4.3. Driving Style Characteristics of Drivers with High Accident Tendency

It can be seen from the results that three driving styles of drivers have similar accident risk tendency, and the general drivers should be responsible for the most accidents, which was not agreed with the common recognition that the adventure style drivers will have higher accident rates. The main reasons for this result are as follows: first, the driving style was declared by drivers themselves, there may be subjective interference in the classification of the driver’s driving style, people often misjudge themselves, or they do not consider the change of their driving style during their trip, for example, the irregular driving of other vehicles make them feel anger or confusion; second, the accident rate of three styles of drivers would be a better evaluating indicator to indicate the correlation of the driver’s driving style with accident risk tendency.

What we need to point out here is that, in this study, only the numbers of drivers in different age groups, driving style groups, and road types are used in statistical analysis, but in fact, drivers in different age groups would have different exposure of driving. Younger or middle-aged drivers may have more traveling miles than teen or older drivers. The number of causalities per mile may be a better indicator than considering only the number of causalities, and different road types also take up different proportions of all the trips.

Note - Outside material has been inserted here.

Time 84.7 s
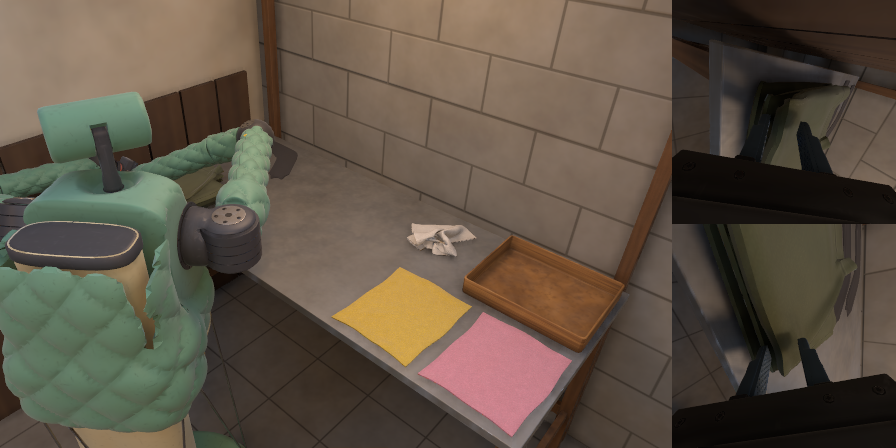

If the exposure of different types can be considered, the importance of intersections could be better explained. But due to the lack of relevant data in the current database, these parameters cannot be obtained right now. Considering the important statistical significance of these parameters, we will further update the procedure of in-depth accident investigation and record more valuable data.

The above research results show that drivers aged 18–30 years are more likely to induce accidents; drivers with 6–10 years of driving experience have the highest risk to accidents; and the driving style is also highly correlated with accident risk. The research on the characters of drivers with high accident risk tendency is conducive to targeted education and prevention of accidents in the future driving training and management.

Data Availability

The data used to support the findings of this study have been deposited in the figshare repository. The link is https://figshare.com/s/bd4d605f61a1bf71fba7.

Conflicts of Interest

The authors declare that there are no conflicts of interest.

Acknowledgments

This work was financially supported by the Hunan Province Natural Science Outstanding Youth Fund (No. 2019JJ20017) and the National Natural Science Foundation of China (No. 51875049/51705035).